Published in the Daily Chronicle on: Wednesday, September 30, 2015
By ADAM POULISSE – apoulisse@shawmedia.com
DeKALB – DeKalb native Richard Jenkins wasn’t just handed an Emmy on Sept. 20 on live TV.
He was handed his shiny new award by Lady Gaga.
“My thought was, ‘What did you do tonight?’ ‘Well, Lady Gaga just gave me an Emmy,’ ” Jenkins said. “It was done in jest and it’s like saying, ‘It’s an amazing night.’ That was what I was going for.”
Jenkins, a 1965 graduate of DeKalb High School, has been in the acting business for many years now – more than 50 if you count the handful of lines he had in a DHS production of “The Madwoman of Chaillot.”
Many TV shows, movies and an Oscar nomination later, Jenkins, 68, snagged his first major acting award for outstanding lead actor in a miniseries for his role in “Olive Kitteridge,” an HBO miniseries that aired last fall. Jenkins played Henry Kitteridge, a pharmacy owner and the husband of the titular character (played by Frances McDormand) in a fictional Maine town.
He was in good company, as “Olive Kitteridge” won seven Primetime Emmys that night, including ones by series actors McDormand and Bill Murray, as well as nods for writing, directing, casting and editing.
“It felt really good,” Jenkins said. “I have to say, for Frances McDormand, this was her baby. She bought the rights to the book. It was a lot of work to get things on the air.”
The Egyptian Theatre on Second Street reveled in having a DeKalb native take home such a big prize. For about a week after his win, the theater marquee honored Jenkins, and the marquee also congratulated Jenkins when he was nominated, but didn’t win, in 2009 for his role in “The Visitor.”
“I grew up to going to the Egyptian,” Jenkins said. “We went to the Egyptian and DeKalb Theater every weekend. It didn’t matter what was playing. That’s how I saw the world, through the movies. I just love the place. My friends worked there.”
Jenkins said his theater-going experience in DeKalb made him want to be an actor, but that career path didn’t take off until his sophomore year of college at Illinois Wesleyan.
Jenkins hasn’t lost sight of his love for the Egyptian. A few years ago, he donated to an effort to replace the seats, and he continues to stay in touch and even occasionally visit, Egyptian Theatre Executive Director Alex Nerad said.
“Obviously, it’s exciting for a DeKalb native to have such huge success on that level,” he said. “He’s long overdue for an award like that. He’s an incredible actor with a long and impressive career.”
That career includes many movies and TV shows, including the dead patriarch of the Fisher family in the long-running HBO series “Six Feet Under,” as well as roles in films including “Friends with Benefits,” “Eat Pray Love,” “Jack Reacher,” “Let Me In,” “The Rum Diary,” “White House Down,” the upcoming “LBJ” and “Cabin in the Woods,” a 2012 horror satire.
“It was a blast,” Jenkins said about working on the 2012 horror comedy. “(Director) Joss Whedon is incredibly imaginative and gifted. I think (the film’s writer) Drew Goddard is going to have a huge future. I love that guy. I respect him enormously.”

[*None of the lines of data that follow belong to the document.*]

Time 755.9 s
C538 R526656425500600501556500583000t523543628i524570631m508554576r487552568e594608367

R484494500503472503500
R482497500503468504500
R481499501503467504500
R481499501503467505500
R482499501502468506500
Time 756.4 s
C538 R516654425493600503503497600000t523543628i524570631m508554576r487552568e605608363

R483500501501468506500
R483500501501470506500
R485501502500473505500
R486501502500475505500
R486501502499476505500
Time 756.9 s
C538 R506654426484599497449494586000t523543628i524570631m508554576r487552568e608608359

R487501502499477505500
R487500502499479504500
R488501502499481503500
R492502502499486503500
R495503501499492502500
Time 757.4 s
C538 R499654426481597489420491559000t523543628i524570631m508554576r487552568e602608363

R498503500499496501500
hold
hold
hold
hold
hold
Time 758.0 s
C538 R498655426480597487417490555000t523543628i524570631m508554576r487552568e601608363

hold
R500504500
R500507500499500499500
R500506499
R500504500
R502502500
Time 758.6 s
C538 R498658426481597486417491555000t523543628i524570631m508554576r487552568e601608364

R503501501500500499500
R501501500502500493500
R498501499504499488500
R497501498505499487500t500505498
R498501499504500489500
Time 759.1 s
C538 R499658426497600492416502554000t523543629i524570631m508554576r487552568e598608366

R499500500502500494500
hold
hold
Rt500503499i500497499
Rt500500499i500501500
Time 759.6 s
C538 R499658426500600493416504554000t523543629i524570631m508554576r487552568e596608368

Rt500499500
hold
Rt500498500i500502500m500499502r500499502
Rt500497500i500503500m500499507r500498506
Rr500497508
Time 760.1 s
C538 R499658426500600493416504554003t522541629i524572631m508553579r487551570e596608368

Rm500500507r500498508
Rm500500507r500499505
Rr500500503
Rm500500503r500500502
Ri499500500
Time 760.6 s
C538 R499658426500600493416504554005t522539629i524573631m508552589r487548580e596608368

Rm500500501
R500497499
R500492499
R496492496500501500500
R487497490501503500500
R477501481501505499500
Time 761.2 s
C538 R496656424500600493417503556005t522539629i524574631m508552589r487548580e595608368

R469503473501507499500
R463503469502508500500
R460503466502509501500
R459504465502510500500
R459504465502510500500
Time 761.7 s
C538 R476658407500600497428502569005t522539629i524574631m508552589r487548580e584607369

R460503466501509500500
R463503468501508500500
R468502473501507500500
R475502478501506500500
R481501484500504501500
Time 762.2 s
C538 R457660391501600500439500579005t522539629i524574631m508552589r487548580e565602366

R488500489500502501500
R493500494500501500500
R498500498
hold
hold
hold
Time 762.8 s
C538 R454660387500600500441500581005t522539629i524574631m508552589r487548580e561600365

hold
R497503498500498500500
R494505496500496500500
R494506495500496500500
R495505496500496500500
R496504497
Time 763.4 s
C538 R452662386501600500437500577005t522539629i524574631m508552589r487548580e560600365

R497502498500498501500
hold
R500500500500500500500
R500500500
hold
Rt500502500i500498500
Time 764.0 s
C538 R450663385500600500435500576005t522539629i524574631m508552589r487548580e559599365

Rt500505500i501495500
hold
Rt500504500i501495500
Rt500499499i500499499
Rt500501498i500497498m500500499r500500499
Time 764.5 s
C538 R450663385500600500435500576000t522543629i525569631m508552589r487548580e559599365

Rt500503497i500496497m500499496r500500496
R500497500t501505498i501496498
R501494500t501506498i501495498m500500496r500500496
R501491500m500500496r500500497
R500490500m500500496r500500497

Jenkins returned to DeKalb this year to celebrate his 50th high school reunion and as he gets older, he said, it’s been important to keep his DeKalb roots intact.
“I’ve been more in touch the last few years than the early days,” Jenkins said. “I don’t know why. Maybe you start to look at life more as you get older, and realize how important that time was to who you are now.”